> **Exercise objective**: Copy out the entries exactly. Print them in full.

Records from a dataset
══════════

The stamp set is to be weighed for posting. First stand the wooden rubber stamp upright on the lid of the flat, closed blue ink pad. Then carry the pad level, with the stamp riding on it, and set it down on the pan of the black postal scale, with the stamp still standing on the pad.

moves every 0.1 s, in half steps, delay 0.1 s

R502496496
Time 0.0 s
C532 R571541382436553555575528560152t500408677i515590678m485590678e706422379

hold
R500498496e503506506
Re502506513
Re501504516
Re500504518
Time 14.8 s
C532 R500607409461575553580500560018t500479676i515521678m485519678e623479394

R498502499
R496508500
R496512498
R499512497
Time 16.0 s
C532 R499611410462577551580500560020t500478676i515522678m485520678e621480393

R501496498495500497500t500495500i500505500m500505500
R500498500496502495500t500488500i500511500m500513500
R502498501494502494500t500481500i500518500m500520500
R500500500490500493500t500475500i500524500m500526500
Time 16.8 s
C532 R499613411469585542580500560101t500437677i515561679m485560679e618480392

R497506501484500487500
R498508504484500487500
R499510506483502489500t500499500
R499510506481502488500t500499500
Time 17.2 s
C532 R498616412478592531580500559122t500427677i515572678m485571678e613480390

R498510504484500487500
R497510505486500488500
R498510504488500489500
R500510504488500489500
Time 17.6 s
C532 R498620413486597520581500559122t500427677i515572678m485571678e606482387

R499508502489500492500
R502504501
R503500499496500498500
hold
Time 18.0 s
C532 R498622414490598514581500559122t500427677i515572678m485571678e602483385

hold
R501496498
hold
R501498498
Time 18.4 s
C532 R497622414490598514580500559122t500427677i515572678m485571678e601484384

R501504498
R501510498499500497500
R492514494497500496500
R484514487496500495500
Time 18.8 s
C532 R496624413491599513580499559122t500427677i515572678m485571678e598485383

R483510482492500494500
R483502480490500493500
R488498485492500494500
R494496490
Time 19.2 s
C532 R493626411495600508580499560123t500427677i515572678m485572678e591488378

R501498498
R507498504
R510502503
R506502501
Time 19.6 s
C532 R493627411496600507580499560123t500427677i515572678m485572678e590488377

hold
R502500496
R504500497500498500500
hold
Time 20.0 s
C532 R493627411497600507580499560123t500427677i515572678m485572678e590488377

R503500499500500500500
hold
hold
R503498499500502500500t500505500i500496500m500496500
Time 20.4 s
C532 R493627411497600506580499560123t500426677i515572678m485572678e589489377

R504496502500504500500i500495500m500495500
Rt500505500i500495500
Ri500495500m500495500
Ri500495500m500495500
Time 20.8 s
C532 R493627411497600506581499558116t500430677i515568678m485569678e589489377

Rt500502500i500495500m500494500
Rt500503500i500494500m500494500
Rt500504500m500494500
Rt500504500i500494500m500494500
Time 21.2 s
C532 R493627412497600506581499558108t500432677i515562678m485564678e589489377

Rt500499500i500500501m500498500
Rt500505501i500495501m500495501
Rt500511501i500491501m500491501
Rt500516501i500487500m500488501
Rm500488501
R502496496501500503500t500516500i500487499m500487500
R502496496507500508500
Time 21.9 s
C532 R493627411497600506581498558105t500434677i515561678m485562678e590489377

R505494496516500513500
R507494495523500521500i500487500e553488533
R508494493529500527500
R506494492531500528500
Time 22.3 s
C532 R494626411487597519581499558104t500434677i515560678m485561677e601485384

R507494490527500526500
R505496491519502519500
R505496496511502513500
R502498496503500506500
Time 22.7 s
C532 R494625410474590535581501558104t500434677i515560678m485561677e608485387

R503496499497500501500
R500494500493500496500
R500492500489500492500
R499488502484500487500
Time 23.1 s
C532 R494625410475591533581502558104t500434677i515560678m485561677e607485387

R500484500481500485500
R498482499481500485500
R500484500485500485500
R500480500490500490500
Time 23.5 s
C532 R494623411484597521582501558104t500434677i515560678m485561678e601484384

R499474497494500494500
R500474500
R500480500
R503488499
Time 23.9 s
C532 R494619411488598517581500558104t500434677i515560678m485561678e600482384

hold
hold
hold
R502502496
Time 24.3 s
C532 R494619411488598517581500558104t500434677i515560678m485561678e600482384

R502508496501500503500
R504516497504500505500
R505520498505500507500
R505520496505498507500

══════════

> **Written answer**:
The stamp set is to be weighed for posting. First stand the wooden rubber stamp upright on the lid of the flat, closed blue ink pad. Then carry the pad level, with the stamp riding on it, and set it down on the pan of the black postal scale, with the stamp still standing on the pad.

moves every 0.1 s, in half steps, delay 0.1 s

R502496496
Time 0.0 s
C532 R571541382436553555575528560152t500408677i515590678m485590678e706422379

hold
R500498496e503506506
Re502506513
Re501504516
Re500504518
Time 14.8 s
C532 R500607409461575553580500560018t500479676i515521678m485519678e623479394

R498502499
R496508500
R496512498
R499512497
Time 16.0 s
C532 R499611410462577551580500560020t500478676i515522678m485520678e621480393

R501496498495500497500t500495500i500505500m500505500
R500498500496502495500t500488500i500511500m500513500
R502498501494502494500t500481500i500518500m500520500
R500500500490500493500t500475500i500524500m500526500
Time 16.8 s
C532 R499613411469585542580500560101t500437677i515561679m485560679e618480392

R497506501484500487500
R498508504484500487500
R499510506483502489500t500499500
R499510506481502488500t500499500
Time 17.2 s
C532 R498616412478592531580500559122t500427677i515572678m485571678e613480390

R498510504484500487500
R497510505486500488500
R498510504488500489500
R500510504488500489500
Time 17.6 s
C532 R498620413486597520581500559122t500427677i515572678m485571678e606482387

R499508502489500492500
R502504501
R503500499496500498500
hold
Time 18.0 s
C532 R498622414490598514581500559122t500427677i515572678m485571678e602483385

hold
R501496498
hold
R501498498
Time 18.4 s
C532 R497622414490598514580500559122t500427677i515572678m485571678e601484384

R501504498
R501510498499500497500
R492514494497500496500
R484514487496500495500
Time 18.8 s
C532 R496624413491599513580499559122t500427677i515572678m485571678e598485383

R483510482492500494500
R483502480490500493500
R488498485492500494500
R494496490
Time 19.2 s
C532 R493626411495600508580499560123t500427677i515572678m485572678e591488378

R501498498
R507498504
R510502503
R506502501
Time 19.6 s
C532 R493627411496600507580499560123t500427677i515572678m485572678e590488377

hold
R502500496
R504500497500498500500
hold
Time 20.0 s
C532 R493627411497600507580499560123t500427677i515572678m485572678e590488377

R503500499500500500500
hold
hold
R503498499500502500500t500505500i500496500m500496500
Time 20.4 s
C532 R493627411497600506580499560123t500426677i515572678m485572678e589489377

R504496502500504500500i500495500m500495500
Rt500505500i500495500
Ri500495500m500495500
Ri500495500m500495500
Time 20.8 s
C532 R493627411497600506581499558116t500430677i515568678m485569678e589489377

Rt500502500i500495500m500494500
Rt500503500i500494500m500494500
Rt500504500m500494500
Rt500504500i500494500m500494500
Time 21.2 s
C532 R493627412497600506581499558108t500432677i515562678m485564678e589489377

Rt500499500i500500501m500498500
Rt500505501i500495501m500495501
Rt500511501i500491501m500491501
Rt500516501i500487500m500488501
Rm500488501
R502496496501500503500t500516500i500487499m500487500
R502496496507500508500
Time 21.9 s
C532 R493627411497600506581498558105t500434677i515561678m485562678e590489377

R505494496516500513500
R507494495523500521500i500487500e553488533
R508494493529500527500
R506494492531500528500
Time 22.3 s
C532 R494626411487597519581499558104t500434677i515560678m485561677e601485384

R507494490527500526500
R505496491519502519500
R505496496511502513500
R502498496503500506500
Time 22.7 s
C532 R494625410474590535581501558104t500434677i515560678m485561677e608485387

R503496499497500501500
R500494500493500496500
R500492500489500492500
R499488502484500487500
Time 23.1 s
C532 R494625410475591533581502558104t500434677i515560678m485561677e607485387

R500484500481500485500
R498482499481500485500
R500484500485500485500
R500480500490500490500
Time 23.5 s
C532 R494623411484597521582501558104t500434677i515560678m485561678e601484384

R499474497494500494500
R500474500
R500480500
R503488499
Time 23.9 s
C532 R494619411488598517581500558104t500434677i515560678m485561678e600482384

hold
hold
hold
R502502496
Time 24.3 s
C532 R494619411488598517581500558104t500434677i515560678m485561678e600482384

R502508496501500503500
R504516497504500505500
R505520498505500507500
R505520496505498507500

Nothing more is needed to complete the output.